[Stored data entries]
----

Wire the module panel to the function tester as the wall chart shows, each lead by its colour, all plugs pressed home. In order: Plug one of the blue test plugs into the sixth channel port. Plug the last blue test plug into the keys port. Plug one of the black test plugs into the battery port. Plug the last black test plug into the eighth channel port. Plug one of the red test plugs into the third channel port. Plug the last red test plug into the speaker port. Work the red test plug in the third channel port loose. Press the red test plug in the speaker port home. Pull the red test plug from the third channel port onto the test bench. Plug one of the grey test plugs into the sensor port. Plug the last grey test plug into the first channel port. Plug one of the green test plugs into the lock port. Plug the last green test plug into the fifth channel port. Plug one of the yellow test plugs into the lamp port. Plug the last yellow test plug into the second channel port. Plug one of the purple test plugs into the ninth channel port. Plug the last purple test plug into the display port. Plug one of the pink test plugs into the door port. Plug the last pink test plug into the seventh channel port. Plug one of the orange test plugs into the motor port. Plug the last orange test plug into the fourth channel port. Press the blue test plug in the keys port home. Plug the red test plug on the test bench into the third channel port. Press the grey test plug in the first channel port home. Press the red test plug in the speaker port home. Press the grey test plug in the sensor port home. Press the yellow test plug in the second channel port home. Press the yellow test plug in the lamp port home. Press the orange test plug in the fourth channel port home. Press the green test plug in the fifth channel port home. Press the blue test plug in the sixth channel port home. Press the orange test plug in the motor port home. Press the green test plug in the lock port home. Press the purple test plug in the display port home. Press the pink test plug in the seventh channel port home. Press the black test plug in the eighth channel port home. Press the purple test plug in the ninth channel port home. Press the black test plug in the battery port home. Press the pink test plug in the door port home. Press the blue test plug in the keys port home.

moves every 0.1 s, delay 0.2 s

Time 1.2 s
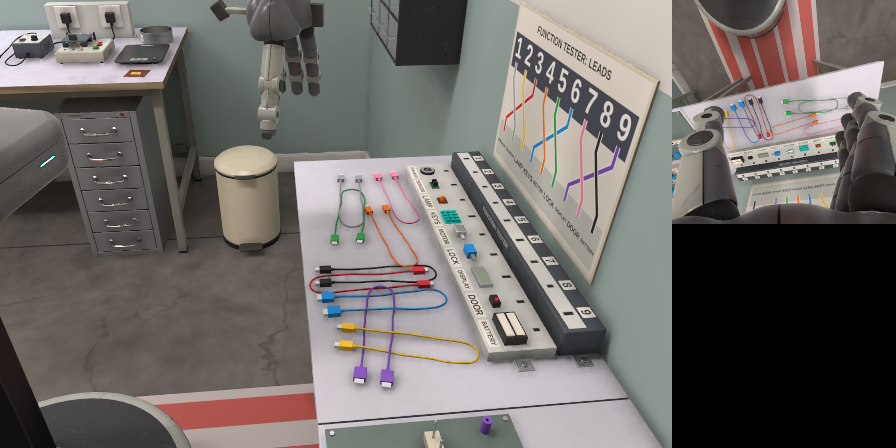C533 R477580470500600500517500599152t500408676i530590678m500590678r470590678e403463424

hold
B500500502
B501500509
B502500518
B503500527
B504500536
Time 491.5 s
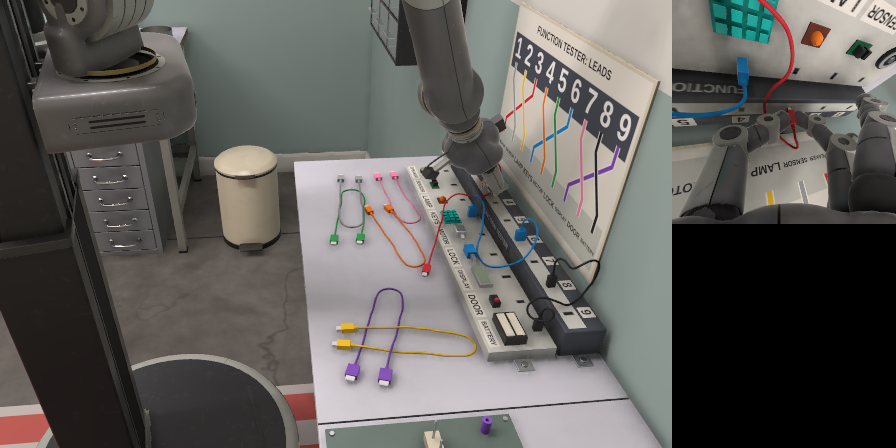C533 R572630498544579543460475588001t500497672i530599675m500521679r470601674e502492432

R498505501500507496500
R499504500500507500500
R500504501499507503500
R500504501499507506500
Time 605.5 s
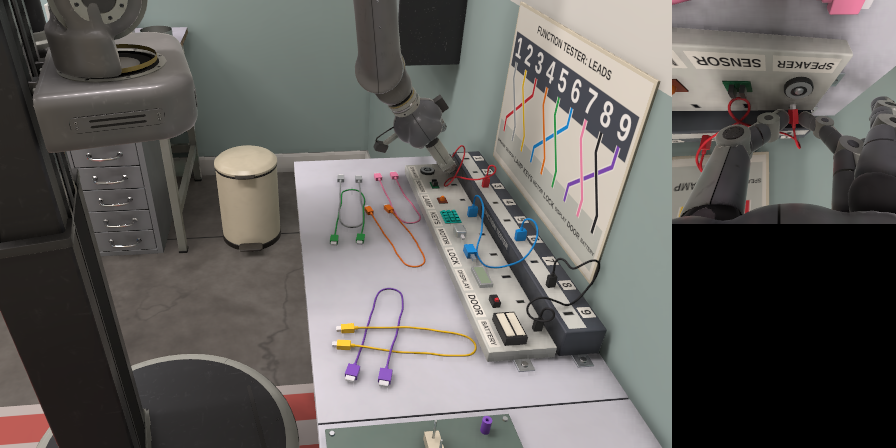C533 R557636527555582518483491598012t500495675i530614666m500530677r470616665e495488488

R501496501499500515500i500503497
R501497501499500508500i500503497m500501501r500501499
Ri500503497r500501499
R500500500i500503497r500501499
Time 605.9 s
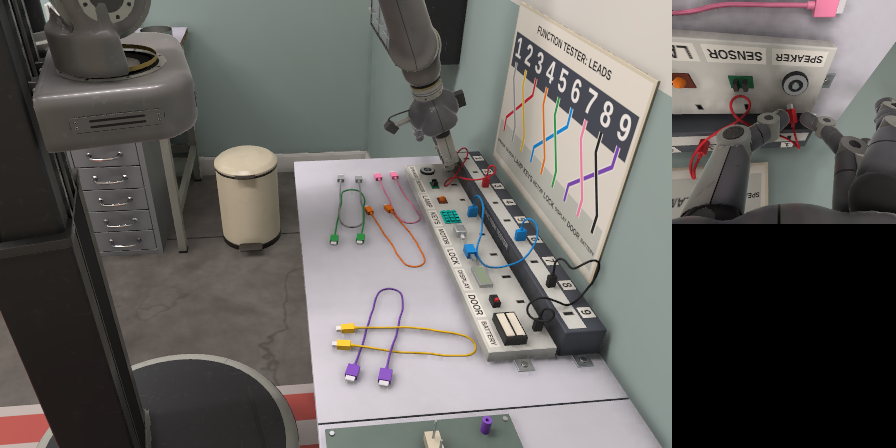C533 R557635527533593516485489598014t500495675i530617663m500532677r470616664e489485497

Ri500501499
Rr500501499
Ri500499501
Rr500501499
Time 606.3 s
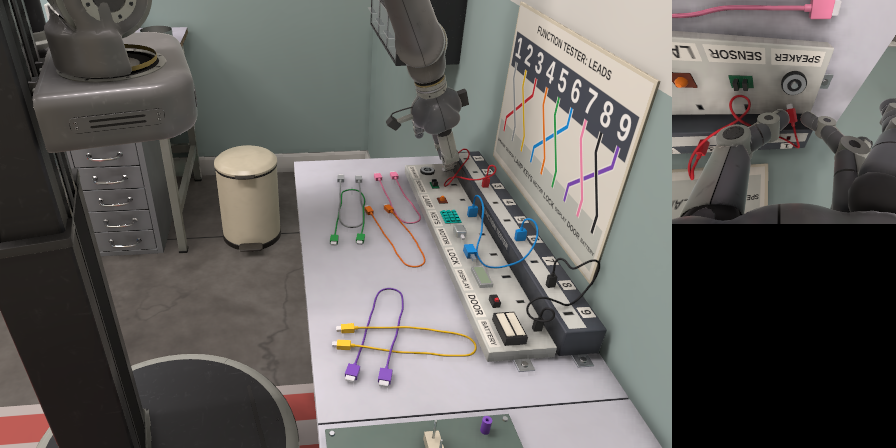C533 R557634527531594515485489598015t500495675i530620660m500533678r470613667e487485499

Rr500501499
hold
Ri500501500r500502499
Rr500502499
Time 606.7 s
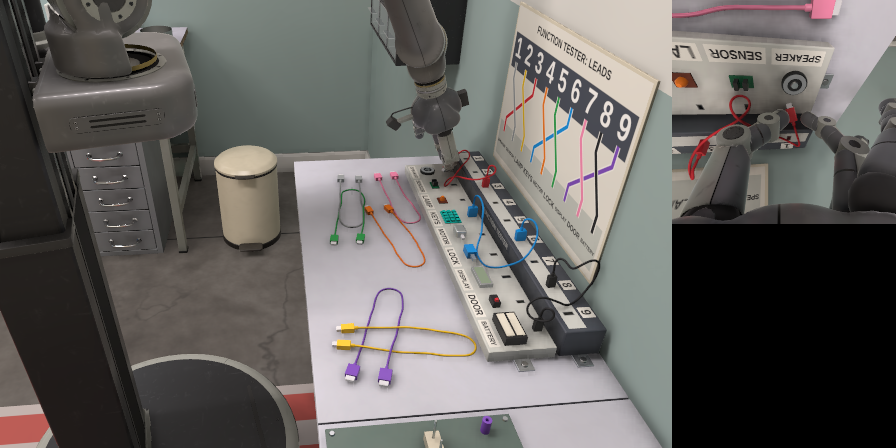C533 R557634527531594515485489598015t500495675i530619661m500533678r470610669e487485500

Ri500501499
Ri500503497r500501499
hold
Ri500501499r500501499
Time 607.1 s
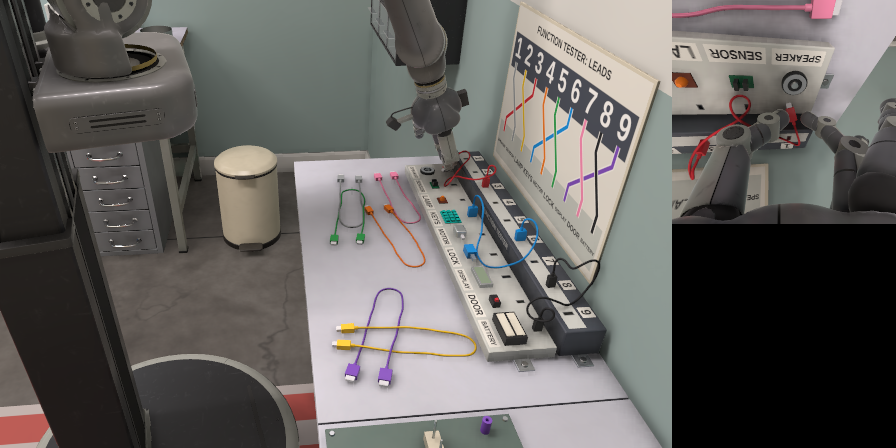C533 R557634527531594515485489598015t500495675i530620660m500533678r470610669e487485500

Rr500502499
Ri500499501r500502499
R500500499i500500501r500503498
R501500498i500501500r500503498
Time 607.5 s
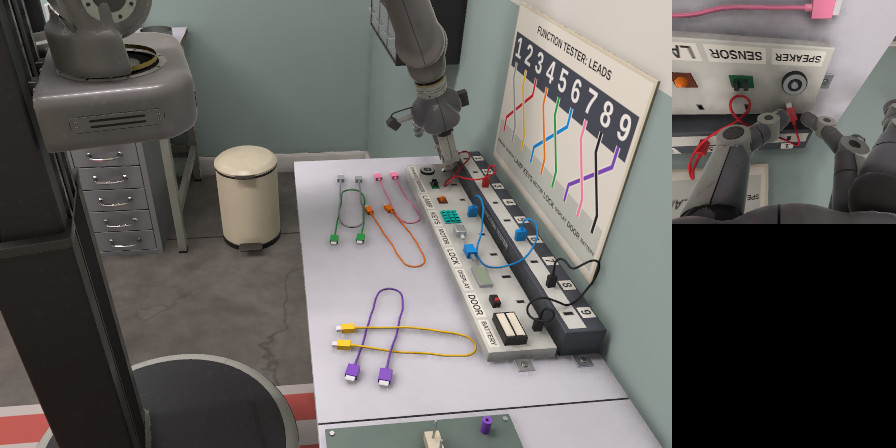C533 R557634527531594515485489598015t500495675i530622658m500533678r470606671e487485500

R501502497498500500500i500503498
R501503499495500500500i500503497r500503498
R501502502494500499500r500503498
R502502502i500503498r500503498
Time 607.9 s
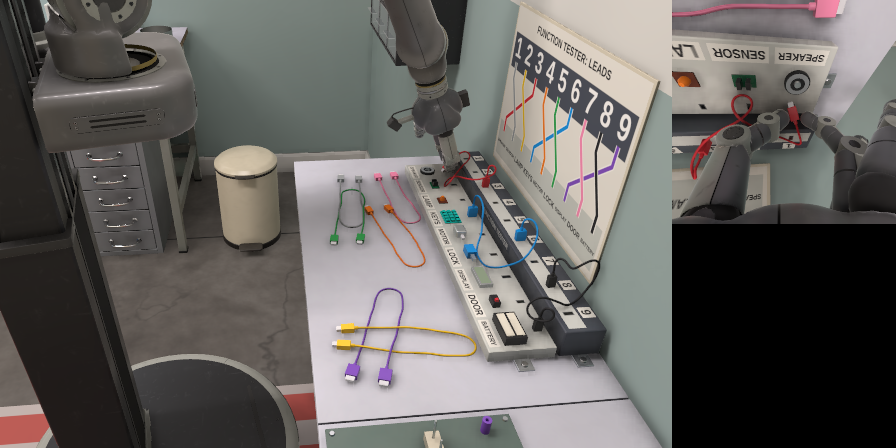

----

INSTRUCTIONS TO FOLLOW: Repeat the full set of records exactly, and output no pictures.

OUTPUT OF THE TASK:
Wire the module panel to the function tester as the wall chart shows, each lead by its colour, all plugs pressed home. In order: Plug one of the blue test plugs into the sixth channel port. Plug the last blue test plug into the keys port. Plug one of the black test plugs into the battery port. Plug the last black test plug into the eighth channel port. Plug one of the red test plugs into the third channel port. Plug the last red test plug into the speaker port. Work the red test plug in the third channel port loose. Press the red test plug in the speaker port home. Pull the red test plug from the third channel port onto the test bench. Plug one of the grey test plugs into the sensor port. Plug the last grey test plug into the first channel port. Plug one of the green test plugs into the lock port. Plug the last green test plug into the fifth channel port. Plug one of the yellow test plugs into the lamp port. Plug the last yellow test plug into the second channel port. Plug one of the purple test plugs into the ninth channel port. Plug the last purple test plug into the display port. Plug one of the pink test plugs into the door port. Plug the last pink test plug into the seventh channel port. Plug one of the orange test plugs into the motor port. Plug the last orange test plug into the fourth channel port. Press the blue test plug in the keys port home. Plug the red test plug on the test bench into the third channel port. Press the grey test plug in the first channel port home. Press the red test plug in the speaker port home. Press the grey test plug in the sensor port home. Press the yellow test plug in the second channel port home. Press the yellow test plug in the lamp port home. Press the orange test plug in the fourth channel port home. Press the green test plug in the fifth channel port home. Press the blue test plug in the sixth channel port home. Press the orange test plug in the motor port home. Press the green test plug in the lock port home. Press the purple test plug in the display port home. Press the pink test plug in the seventh channel port home. Press the black test plug in the eighth channel port home. Press the purple test plug in the ninth channel port home. Press the black test plug in the battery port home. Press the pink test plug in the door port home. Press the blue test plug in the keys port home.

moves every 0.1 s, delay 0.2 s

Time 1.2 s
C533 R477580470500600500517500599152t500408676i530590678m500590678r470590678e403463424

hold
B500500502
B501500509
B502500518
B503500527
B504500536
Time 491.5 s
C533 R572630498544579543460475588001t500497672i530599675m500521679r470601674e502492432

R498505501500507496500
R499504500500507500500
R500504501499507503500
R500504501499507506500
Time 605.5 s
C533 R557636527555582518483491598012t500495675i530614666m500530677r470616665e495488488

R501496501499500515500i500503497
R501497501499500508500i500503497m500501501r500501499
Ri500503497r500501499
R500500500i500503497r500501499
Time 605.9 s
C533 R557635527533593516485489598014t500495675i530617663m500532677r470616664e489485497

Ri500501499
Rr500501499
Ri500499501
Rr500501499
Time 606.3 s
C533 R557634527531594515485489598015t500495675i530620660m500533678r470613667e487485499

Rr500501499
hold
Ri500501500r500502499
Rr500502499
Time 606.7 s
C533 R557634527531594515485489598015t500495675i530619661m500533678r470610669e487485500

Ri500501499
Ri500503497r500501499
hold
Ri500501499r500501499
Time 607.1 s
C533 R557634527531594515485489598015t500495675i530620660m500533678r470610669e487485500

Rr500502499
Ri500499501r500502499
R500500499i500500501r500503498
R501500498i500501500r500503498
Time 607.5 s
C533 R557634527531594515485489598015t500495675i530622658m500533678r470606671e487485500

R501502497498500500500i500503498
R501503499495500500500i500503497r500503498
R501502502494500499500r500503498
R502502502i500503498r500503498
Time 607.9 s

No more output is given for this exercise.